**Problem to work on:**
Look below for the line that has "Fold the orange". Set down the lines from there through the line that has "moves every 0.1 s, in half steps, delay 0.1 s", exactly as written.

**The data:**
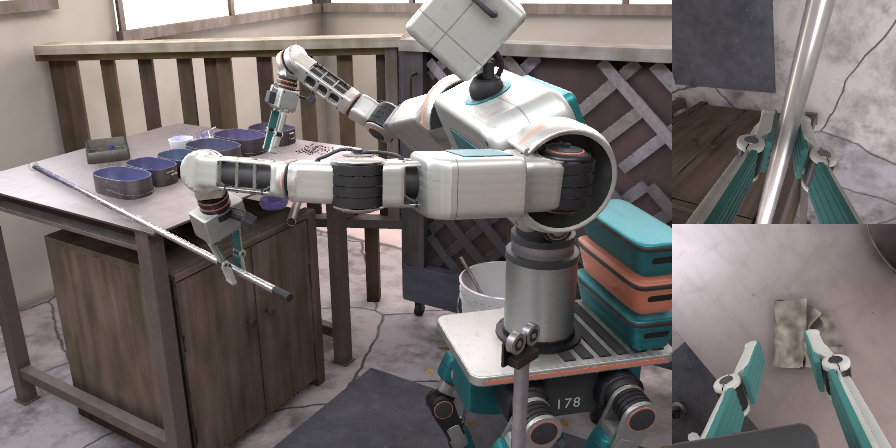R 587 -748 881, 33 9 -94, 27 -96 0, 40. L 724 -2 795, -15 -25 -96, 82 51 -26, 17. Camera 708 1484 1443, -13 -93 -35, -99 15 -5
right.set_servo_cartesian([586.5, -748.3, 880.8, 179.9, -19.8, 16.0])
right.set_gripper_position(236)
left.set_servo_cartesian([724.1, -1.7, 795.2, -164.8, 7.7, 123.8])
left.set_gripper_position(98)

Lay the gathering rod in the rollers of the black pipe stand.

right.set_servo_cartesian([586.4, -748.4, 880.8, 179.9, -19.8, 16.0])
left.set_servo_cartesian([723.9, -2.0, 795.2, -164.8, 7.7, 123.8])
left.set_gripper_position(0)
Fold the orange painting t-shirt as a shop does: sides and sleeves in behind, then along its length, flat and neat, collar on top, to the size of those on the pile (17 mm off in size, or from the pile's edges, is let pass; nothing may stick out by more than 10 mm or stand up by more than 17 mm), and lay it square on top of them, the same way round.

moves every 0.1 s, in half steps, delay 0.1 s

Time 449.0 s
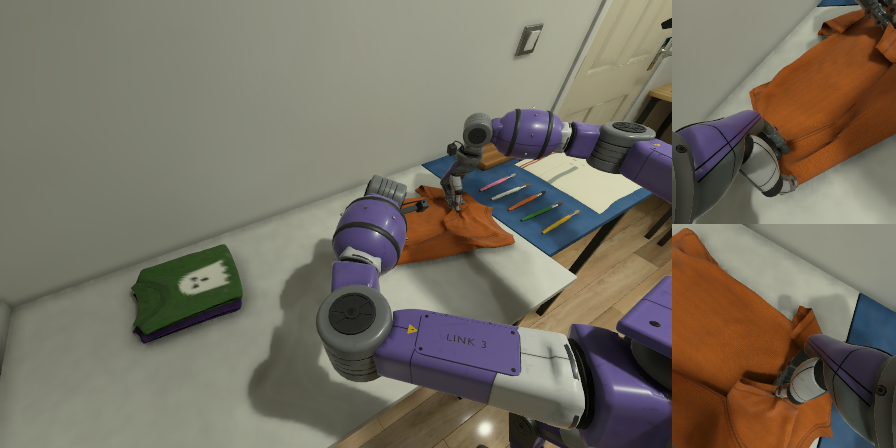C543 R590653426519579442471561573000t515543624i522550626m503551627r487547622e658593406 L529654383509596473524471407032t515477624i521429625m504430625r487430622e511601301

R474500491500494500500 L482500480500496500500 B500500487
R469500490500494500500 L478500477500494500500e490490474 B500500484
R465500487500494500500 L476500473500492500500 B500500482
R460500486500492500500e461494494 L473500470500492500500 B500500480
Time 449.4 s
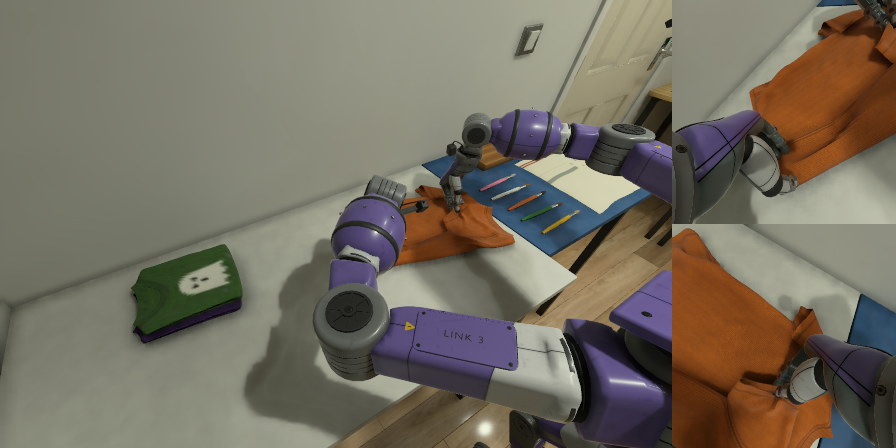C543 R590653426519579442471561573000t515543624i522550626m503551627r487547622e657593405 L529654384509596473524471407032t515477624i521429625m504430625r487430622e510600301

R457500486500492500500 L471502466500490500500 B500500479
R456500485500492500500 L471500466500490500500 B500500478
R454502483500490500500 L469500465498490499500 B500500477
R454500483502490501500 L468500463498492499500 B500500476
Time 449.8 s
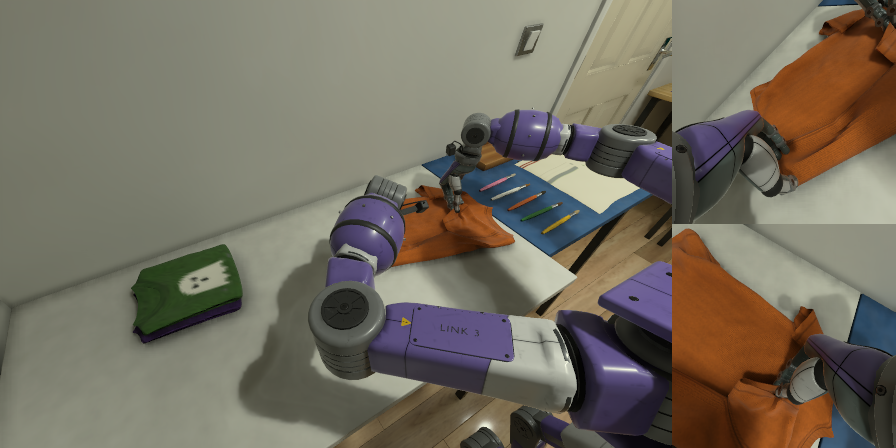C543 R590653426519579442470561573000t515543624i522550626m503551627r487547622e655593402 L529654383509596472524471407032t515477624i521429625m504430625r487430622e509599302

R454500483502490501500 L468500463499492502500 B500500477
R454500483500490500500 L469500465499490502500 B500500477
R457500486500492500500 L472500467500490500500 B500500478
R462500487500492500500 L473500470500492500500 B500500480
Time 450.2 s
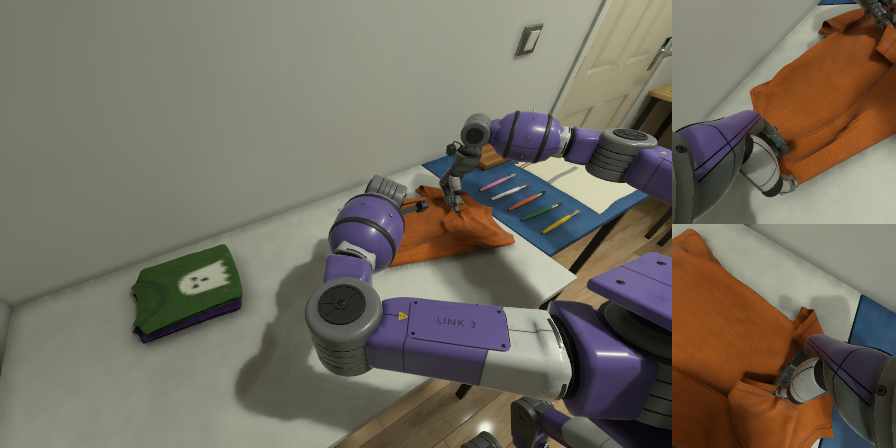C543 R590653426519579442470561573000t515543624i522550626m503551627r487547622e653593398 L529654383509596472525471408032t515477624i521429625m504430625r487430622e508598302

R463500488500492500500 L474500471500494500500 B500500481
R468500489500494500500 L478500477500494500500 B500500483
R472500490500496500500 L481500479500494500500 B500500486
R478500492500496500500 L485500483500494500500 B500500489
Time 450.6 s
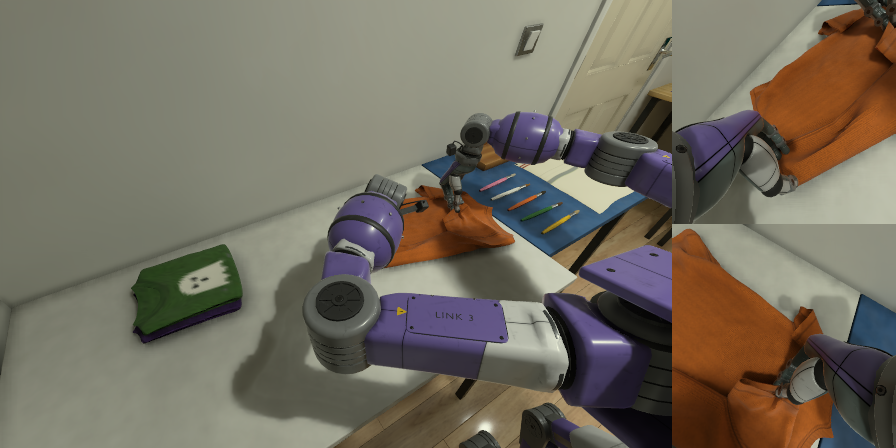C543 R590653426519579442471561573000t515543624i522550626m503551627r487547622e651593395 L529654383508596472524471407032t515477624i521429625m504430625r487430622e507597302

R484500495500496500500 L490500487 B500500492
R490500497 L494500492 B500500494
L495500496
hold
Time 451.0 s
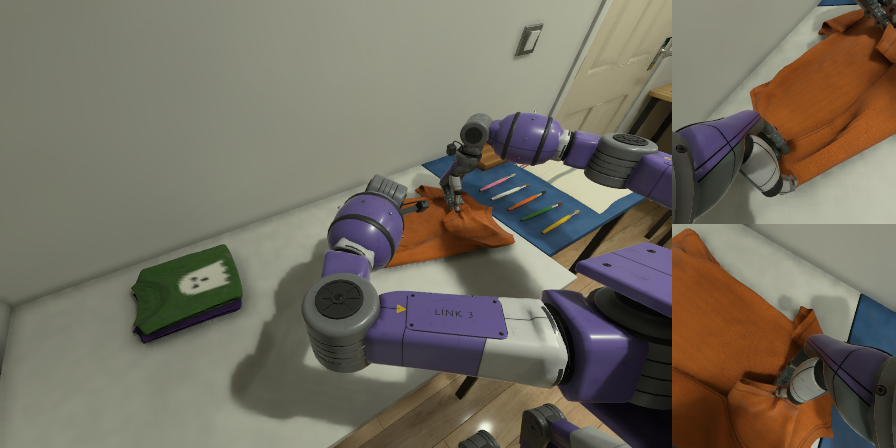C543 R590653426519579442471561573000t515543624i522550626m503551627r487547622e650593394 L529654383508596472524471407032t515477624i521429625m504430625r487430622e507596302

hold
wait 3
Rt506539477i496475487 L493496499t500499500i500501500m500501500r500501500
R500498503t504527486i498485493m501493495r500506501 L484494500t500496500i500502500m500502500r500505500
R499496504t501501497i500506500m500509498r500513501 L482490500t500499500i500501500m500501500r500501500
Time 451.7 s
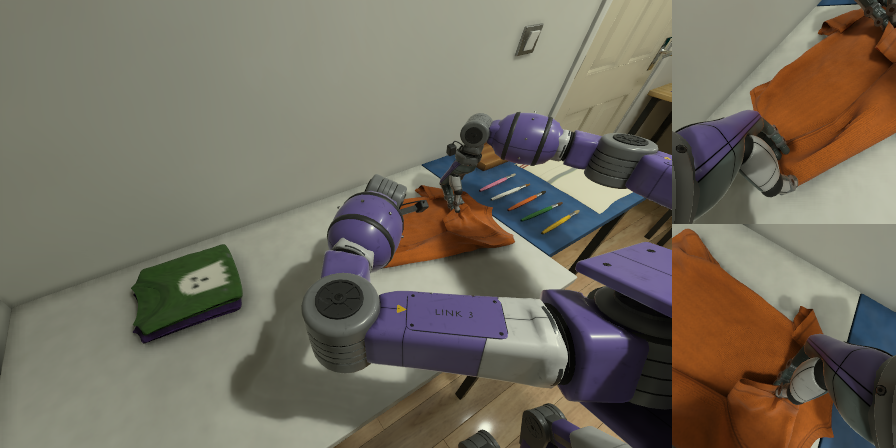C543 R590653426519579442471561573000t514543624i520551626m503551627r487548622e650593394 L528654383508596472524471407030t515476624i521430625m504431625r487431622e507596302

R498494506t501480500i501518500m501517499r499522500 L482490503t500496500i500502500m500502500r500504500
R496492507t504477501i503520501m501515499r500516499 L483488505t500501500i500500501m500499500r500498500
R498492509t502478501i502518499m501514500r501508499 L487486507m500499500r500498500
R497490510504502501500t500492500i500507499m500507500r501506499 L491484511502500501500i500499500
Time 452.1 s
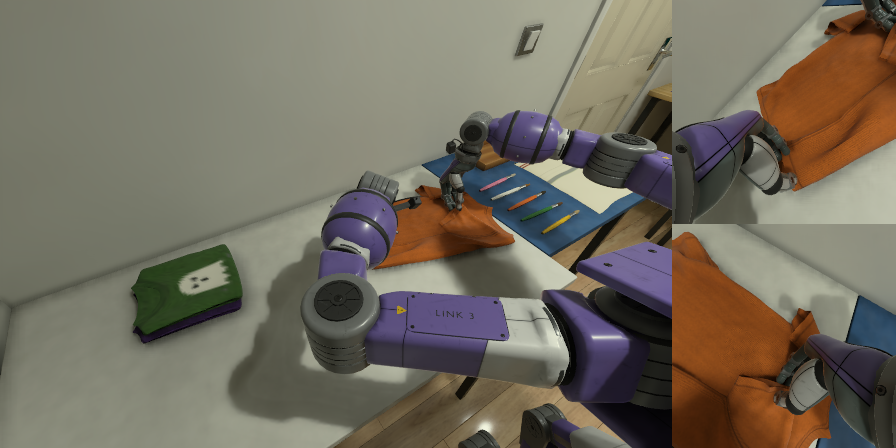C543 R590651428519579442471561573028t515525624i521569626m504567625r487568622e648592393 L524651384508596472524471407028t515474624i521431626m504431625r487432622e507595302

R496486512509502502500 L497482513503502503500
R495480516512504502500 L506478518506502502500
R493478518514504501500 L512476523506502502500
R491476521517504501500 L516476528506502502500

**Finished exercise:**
Fold the orange painting t-shirt as a shop does: sides and sleeves in behind, then along its length, flat and neat, collar on top, to the size of those on the pile (17 mm off in size, or from the pile's edges, is let pass; nothing may stick out by more than 10 mm or stand up by more than 17 mm), and lay it square on top of them, the same way round.

moves every 0.1 s, in half steps, delay 0.1 s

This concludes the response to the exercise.